Who Is Berklee's Greatest Alum?
Who is Berklee’s greatest alum? It’s an age-old question, and, of course, an unanswerable one. “There are just too many types of musicians and industry professionals that have passed through Berklee to come up with an easy answer,” says Boston Magazine’s Matthew Reed Baker, who, nevertheless, takes his best shot at the topic in the latest installment of his “One Last Question” series.
There is no shortage of exemplary candidates, Reed explains, from “film and TV composers as varied as Alf Clausen of the The Simpsons and Miami Vice’s Jan Hammer” to ”rock superstars like members of Aerosmith and Imagine Dragons, as well as rock virtuosos such as Annie Clark (a.k.a.

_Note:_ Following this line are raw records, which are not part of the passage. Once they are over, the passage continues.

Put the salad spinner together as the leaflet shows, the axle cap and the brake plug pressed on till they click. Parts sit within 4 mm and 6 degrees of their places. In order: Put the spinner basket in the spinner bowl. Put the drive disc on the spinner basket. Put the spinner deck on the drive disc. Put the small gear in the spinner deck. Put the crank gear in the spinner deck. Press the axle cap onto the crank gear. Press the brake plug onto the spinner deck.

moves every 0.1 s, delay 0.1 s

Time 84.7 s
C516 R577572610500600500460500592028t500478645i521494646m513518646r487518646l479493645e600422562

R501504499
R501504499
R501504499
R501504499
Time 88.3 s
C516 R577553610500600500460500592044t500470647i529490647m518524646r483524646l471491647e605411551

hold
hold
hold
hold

St. Vincent) and the members of Dream Theater.” And that’s not even touching upon the school’s seismic impact in the jazz community, he says. “Think: saxman Branford Marsalis and axeman Bill Frisell, but also folks like pianist Danilo Pérez and drummer Terri Lyne Carrington, both of whom are here in Boston teaching the next generations.”

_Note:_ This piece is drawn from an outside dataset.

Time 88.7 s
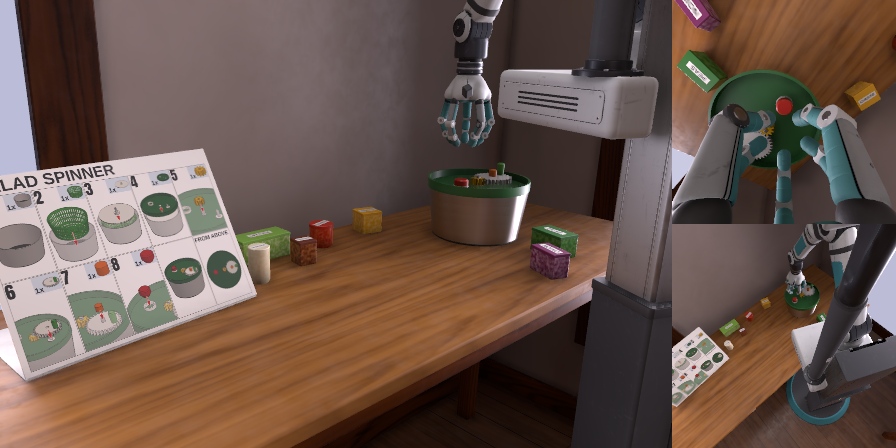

The writer finally arrives at one alumnus from the school’s formative years, who would go on to shape the sound of modern popular music in a staggering array of contexts and roles over the next fifty years: Quincy Jones ’51, Reed contends, is Berklee's greatest alum. He ticks off just a handful of Jones’ most notable accomplishments—“Lionel Hampton’s trumpeter, Frank Sinatra’s arranger, a platinum-selling recording artist, a Hollywood film and TV composer, a record-label owner, and, most famously, the producer of countless colossal hits such as Lesley Gore’s ‘It’s My Party’ and Michael Jackson’s Thriller…I get breathless trying to summarize how many genres and disciplines he has excelled at to become one of popular music’s most vital titans.”